Bien avant de rencontrer une certaine personne, Diablo n'était qu'un corbeau ordinaire. Ordinaire ? Pas vraiment, son esprit était déjà plus aiguisé que celui de ces semblables. Il avait compris par exemple, qu'il était plus plaisant de passer la rudesse de l'hiver dans une maison bien chaude que de rester à l'extérieur.
Plein d'audaces, un jour, le volatile tapa quelques coups de bec au carreau d'un manoir. À peine le propriétaire eut le temps d'ouvrir la fenêtre que le corbeau s'engouffra à l'intérieur et prit ses aises devant la cheminée dans laquelle brûlait un bon feu, idéal pour se réchauffer après avoir affronté les vents hivernaux.
Le vieil homme était peut-être trop seul pour refuser cette compagnie improvisée ou bien trop étonné du culot dont faisait preuve le corbeau en s'installant ainsi comme s'il était chez lui. Toujours est-il que le propriétaire du manoir le garda.
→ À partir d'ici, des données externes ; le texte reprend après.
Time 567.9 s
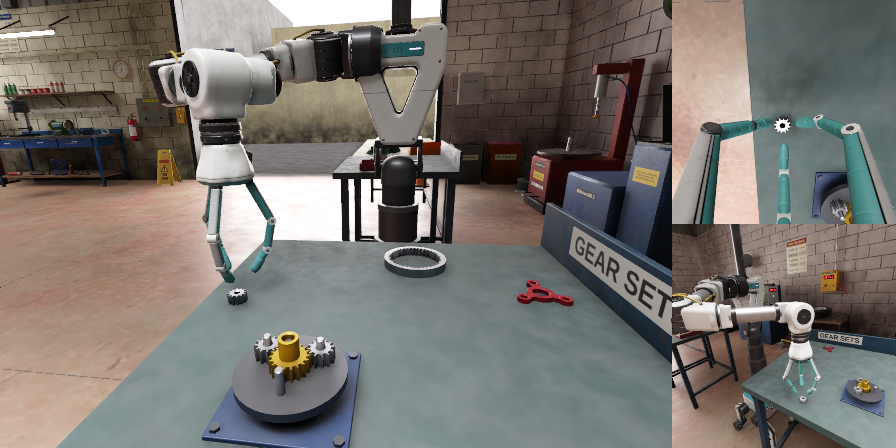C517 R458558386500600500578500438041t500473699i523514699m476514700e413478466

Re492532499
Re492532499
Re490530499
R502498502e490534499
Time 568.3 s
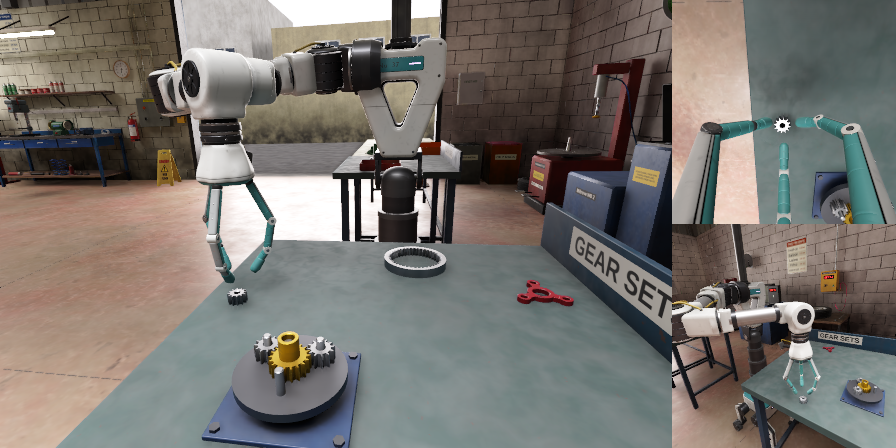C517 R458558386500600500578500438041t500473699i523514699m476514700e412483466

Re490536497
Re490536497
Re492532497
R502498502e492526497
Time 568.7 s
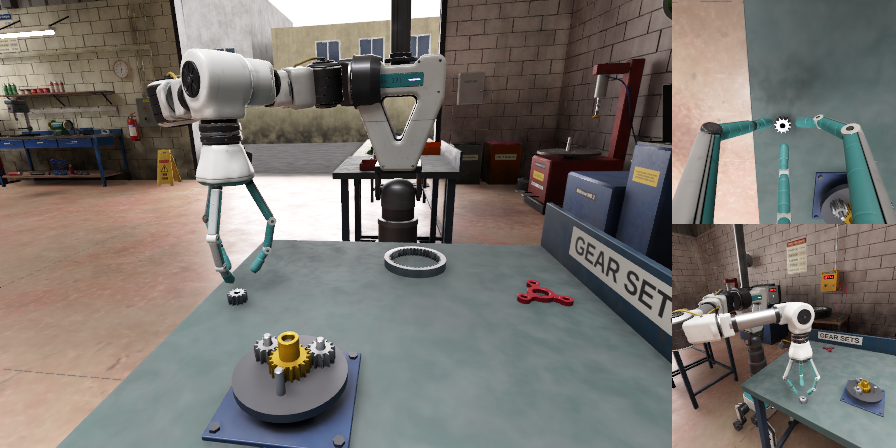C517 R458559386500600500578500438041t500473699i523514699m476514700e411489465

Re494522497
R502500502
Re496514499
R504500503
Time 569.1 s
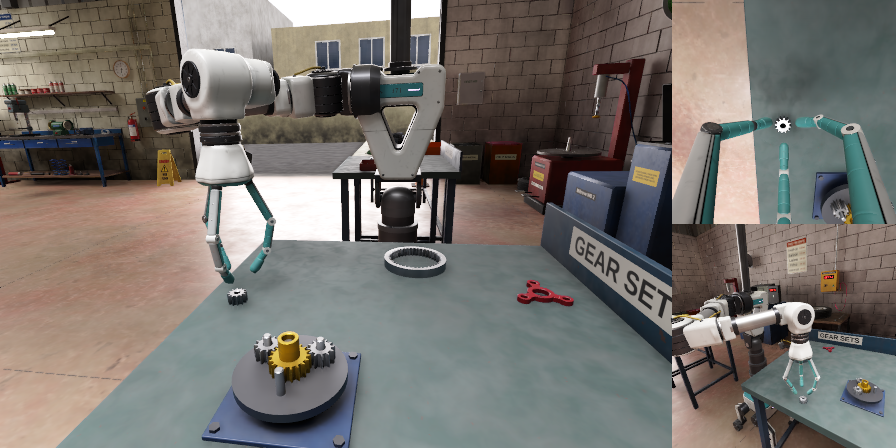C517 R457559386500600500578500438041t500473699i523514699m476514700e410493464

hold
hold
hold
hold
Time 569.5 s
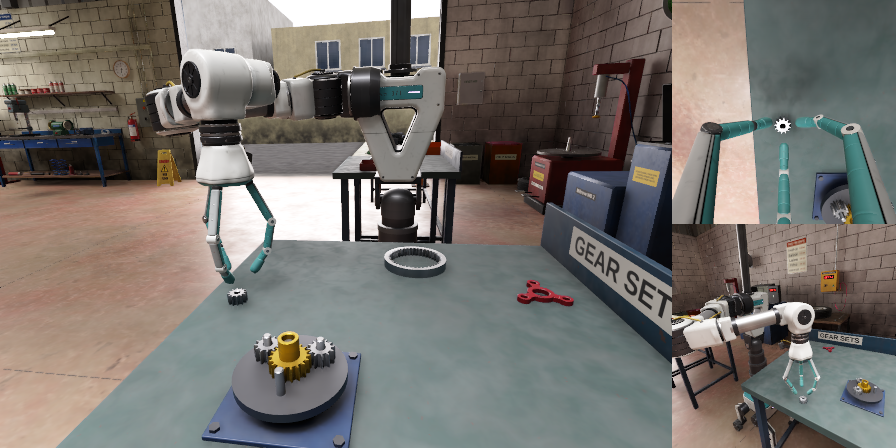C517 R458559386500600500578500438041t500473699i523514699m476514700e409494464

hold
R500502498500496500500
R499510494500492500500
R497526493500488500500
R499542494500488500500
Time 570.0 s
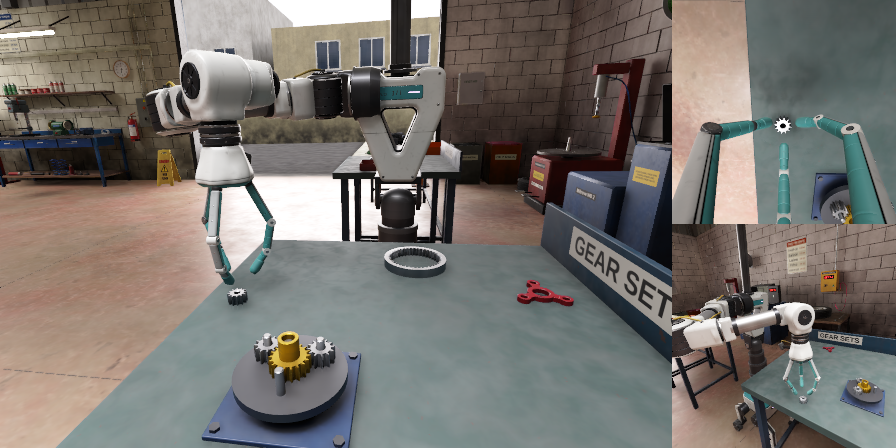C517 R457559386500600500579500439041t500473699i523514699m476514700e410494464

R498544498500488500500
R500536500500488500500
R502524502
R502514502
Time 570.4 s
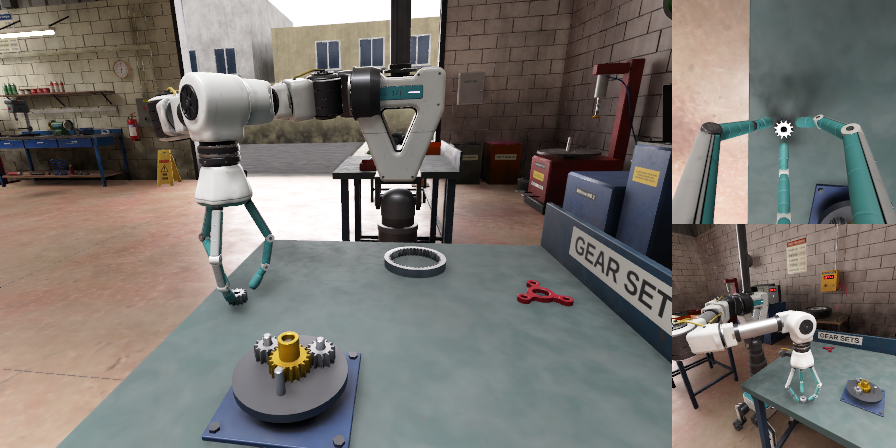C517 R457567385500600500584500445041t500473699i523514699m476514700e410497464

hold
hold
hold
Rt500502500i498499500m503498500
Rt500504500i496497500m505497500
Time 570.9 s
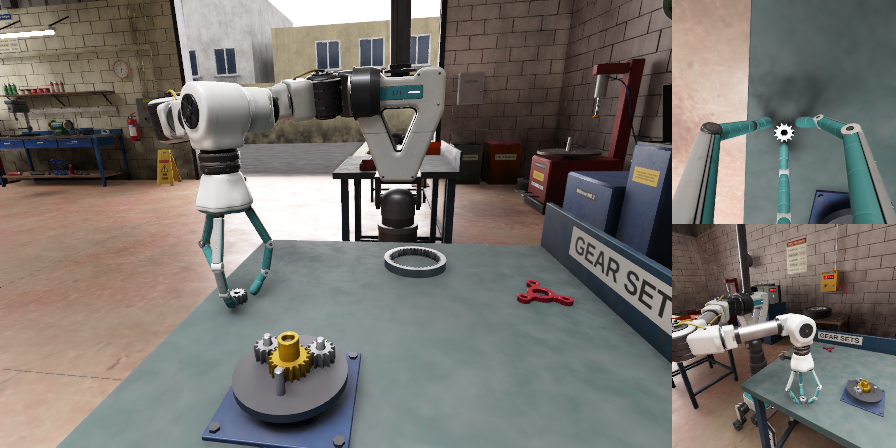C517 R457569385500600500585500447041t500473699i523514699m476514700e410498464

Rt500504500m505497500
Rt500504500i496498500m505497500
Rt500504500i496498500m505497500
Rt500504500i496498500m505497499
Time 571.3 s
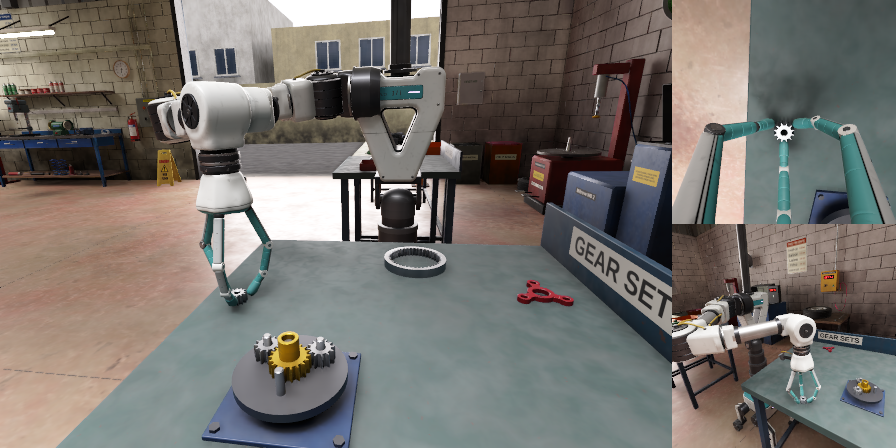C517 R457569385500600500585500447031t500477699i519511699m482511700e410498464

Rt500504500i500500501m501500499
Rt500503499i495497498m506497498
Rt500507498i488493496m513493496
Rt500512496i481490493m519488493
Loger et nourri, le corbeau put inspecter les différentes pièces de la maison pour satisfaire sa curiosité. Le vieil homme avait une quantité impressionnante de livres sur tous les sujets. Lorsqu'il était de bonne humeur, l'érudit lui apprenait quelques lettres, ou du moins, il s'amusait à jouer les professeurs en ignorant que l'oiseau écoutait attentivement toutes ses leçons.
Le corbeau aurait été plus attentif, il aurait vu que la personne dont il abusait de l'hospitalité essayait également d'apprendre la magie, tout cela dans un but utopique : faire revenir une certaine Lénore à la vie. L'oiseau avait bien vu à l'immense tableau de la belle qui occupait tout un mur du bureau que la demoiselle avait occupé jadis une place importante dans le cœur de celui qui l'hébergeait.
Un détail sans importance aux yeux de l'oiseau. Au mieux, cela lui offrait parfois un spectacle étrange à observer, comme la fois où le vieil homme avait réussi à mettre la main sur une lampe. Bien sûr, le génie ne put réaliser le voeu le plus précieux que l'érudit voulait voir exhaussé puisque la magie ne permettait pas de faire revenir une personne morte. Le corbeau regardait la scène, perché sur une des étagères, regardant avec un mélange de méfiance et de curiosité ce débordement de magie. Il n'avait jamais vu ce genre de chose avant et trouvait cela plutôt divertissant. Jusqu'au moment où il fut victime d'un des voeux. Là, il rigola beaucoup moins. Apparemment, les deux premiers souhaits avaient fait réaliser au vieil homme que cet oiseau qui s'était invité chez lui représentait la seule véritable compagnie qu'il avait, aussi avait-il fait le voeu que le corbeau reçoive une longue vie. Ainsi, il pourra profiter plus longtemps de sa présence. Le troisième voeu fait, le génie rendra dans la lampe qui disparut. Le corbeau n'avait pas compris ce qui s'était passé, mais, au final, cette aventure se finissait avec plus de peur que de mal. Dans un premier temps.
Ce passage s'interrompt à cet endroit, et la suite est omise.